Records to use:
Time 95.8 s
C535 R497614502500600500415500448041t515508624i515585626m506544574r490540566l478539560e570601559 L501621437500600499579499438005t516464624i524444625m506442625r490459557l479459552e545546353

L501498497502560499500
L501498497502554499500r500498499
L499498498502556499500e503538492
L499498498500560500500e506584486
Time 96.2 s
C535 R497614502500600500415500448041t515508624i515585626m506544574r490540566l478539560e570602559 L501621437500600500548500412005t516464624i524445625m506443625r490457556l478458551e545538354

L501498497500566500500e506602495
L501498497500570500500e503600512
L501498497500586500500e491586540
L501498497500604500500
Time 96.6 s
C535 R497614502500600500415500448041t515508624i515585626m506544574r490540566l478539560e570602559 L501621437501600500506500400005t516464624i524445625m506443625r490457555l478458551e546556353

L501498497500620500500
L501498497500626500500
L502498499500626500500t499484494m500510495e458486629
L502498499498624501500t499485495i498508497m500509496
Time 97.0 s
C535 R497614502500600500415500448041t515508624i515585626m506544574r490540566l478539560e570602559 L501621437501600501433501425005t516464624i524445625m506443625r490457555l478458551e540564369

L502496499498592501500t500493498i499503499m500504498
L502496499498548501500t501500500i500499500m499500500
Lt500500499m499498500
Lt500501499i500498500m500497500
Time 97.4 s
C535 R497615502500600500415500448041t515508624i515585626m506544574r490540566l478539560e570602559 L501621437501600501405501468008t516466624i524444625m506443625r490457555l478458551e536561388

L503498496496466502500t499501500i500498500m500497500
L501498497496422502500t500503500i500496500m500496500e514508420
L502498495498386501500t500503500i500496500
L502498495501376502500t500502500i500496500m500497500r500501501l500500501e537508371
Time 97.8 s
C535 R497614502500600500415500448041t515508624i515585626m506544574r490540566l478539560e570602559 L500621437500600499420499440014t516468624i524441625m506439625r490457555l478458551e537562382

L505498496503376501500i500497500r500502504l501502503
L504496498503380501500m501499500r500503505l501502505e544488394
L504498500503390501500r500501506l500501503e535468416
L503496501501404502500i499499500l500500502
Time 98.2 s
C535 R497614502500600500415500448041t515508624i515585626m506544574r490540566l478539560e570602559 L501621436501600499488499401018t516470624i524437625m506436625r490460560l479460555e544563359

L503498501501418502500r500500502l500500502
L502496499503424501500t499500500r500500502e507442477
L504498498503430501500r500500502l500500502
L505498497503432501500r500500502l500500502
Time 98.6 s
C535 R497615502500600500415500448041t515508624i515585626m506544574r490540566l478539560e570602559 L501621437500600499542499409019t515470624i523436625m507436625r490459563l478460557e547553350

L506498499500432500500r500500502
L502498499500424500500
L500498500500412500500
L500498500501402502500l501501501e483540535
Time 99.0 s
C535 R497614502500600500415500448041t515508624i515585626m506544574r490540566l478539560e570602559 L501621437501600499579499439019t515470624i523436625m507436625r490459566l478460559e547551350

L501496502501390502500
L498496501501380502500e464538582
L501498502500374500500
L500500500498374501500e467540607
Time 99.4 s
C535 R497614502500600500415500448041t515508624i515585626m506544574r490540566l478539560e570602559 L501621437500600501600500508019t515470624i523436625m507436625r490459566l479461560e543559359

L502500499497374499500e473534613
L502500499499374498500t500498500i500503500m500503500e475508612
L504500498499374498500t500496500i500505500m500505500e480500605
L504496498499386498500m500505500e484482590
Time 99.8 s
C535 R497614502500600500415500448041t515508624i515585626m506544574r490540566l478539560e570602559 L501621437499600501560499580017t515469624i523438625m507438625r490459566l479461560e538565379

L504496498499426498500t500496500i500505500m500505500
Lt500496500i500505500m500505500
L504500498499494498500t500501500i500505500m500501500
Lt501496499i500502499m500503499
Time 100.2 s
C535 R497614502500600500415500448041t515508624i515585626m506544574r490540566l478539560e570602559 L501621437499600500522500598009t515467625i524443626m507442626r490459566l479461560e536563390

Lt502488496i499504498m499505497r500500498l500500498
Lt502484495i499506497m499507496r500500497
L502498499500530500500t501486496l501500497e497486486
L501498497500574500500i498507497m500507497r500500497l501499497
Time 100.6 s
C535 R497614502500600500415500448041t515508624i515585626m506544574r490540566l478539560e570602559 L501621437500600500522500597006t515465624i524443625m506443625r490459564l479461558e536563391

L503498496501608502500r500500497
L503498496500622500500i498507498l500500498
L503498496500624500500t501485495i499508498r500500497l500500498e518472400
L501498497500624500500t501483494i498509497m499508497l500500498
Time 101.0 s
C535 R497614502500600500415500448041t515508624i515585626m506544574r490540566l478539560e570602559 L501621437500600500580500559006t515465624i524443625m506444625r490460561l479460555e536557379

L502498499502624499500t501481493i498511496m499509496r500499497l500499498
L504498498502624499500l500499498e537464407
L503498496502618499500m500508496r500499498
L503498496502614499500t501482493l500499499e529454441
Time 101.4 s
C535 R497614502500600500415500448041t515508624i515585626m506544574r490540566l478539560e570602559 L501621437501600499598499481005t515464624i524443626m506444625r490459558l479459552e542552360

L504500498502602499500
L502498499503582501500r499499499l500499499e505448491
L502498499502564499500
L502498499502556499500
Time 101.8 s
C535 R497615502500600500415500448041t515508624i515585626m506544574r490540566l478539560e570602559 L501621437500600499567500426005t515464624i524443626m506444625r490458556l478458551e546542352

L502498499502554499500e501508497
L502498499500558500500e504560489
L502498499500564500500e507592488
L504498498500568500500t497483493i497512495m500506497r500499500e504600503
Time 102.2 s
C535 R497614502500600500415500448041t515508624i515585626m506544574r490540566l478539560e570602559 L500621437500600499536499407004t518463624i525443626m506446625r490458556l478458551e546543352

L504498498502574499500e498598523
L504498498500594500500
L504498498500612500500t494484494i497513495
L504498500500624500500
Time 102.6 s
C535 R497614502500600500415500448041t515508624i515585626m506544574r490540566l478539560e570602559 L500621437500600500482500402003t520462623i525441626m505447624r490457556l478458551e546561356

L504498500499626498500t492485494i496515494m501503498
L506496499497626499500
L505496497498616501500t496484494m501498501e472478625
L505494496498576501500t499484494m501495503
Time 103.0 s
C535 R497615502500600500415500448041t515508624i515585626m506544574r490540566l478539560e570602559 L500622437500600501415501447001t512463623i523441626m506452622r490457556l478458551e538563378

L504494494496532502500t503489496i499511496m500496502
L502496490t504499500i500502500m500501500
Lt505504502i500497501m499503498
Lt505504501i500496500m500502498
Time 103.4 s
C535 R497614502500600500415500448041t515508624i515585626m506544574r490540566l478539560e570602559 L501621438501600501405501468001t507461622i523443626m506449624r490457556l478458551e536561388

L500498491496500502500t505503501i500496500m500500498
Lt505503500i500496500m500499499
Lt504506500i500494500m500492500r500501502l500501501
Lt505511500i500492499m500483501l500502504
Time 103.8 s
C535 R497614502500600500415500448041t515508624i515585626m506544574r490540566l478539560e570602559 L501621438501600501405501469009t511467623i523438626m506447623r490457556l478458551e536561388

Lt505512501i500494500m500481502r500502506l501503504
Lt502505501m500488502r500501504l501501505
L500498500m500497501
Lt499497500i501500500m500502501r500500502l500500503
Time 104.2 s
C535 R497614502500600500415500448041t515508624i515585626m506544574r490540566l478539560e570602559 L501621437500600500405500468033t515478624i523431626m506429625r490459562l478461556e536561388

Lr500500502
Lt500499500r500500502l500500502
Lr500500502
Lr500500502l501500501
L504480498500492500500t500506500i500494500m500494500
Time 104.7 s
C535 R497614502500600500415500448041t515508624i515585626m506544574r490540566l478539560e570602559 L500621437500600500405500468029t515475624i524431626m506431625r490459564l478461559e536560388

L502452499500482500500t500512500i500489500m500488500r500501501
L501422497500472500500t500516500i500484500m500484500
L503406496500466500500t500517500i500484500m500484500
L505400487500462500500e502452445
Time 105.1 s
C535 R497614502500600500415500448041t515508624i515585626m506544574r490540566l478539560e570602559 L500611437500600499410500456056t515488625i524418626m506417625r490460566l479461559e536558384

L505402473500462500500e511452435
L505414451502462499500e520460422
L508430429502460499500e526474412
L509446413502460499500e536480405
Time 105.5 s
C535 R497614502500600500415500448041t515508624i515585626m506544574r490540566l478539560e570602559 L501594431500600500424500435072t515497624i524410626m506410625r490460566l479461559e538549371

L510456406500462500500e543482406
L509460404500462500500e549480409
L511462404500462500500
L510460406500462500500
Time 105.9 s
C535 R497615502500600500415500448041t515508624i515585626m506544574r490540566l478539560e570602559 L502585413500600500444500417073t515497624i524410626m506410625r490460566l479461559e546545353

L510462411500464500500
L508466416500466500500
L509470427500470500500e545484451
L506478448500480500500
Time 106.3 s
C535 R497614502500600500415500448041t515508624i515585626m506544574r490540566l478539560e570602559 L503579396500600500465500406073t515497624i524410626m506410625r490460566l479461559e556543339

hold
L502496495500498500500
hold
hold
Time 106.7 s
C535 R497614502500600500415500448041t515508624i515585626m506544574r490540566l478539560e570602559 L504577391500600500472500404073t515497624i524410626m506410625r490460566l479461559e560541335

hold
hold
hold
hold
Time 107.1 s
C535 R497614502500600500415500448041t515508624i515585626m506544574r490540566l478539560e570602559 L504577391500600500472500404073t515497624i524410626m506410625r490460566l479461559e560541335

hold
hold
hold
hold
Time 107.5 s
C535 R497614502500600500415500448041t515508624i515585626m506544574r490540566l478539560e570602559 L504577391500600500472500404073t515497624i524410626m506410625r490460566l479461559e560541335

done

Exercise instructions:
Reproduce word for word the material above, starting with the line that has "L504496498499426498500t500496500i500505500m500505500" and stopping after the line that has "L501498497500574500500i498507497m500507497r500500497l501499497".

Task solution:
L504496498499426498500t500496500i500505500m500505500
Lt500496500i500505500m500505500
L504500498499494498500t500501500i500505500m500501500
Lt501496499i500502499m500503499
Time 100.2 s
C535 R497614502500600500415500448041t515508624i515585626m506544574r490540566l478539560e570602559 L501621437499600500522500598009t515467625i524443626m507442626r490459566l479461560e536563390

Lt502488496i499504498m499505497r500500498l500500498
Lt502484495i499506497m499507496r500500497
L502498499500530500500t501486496l501500497e497486486
L501498497500574500500i498507497m500507497r500500497l501499497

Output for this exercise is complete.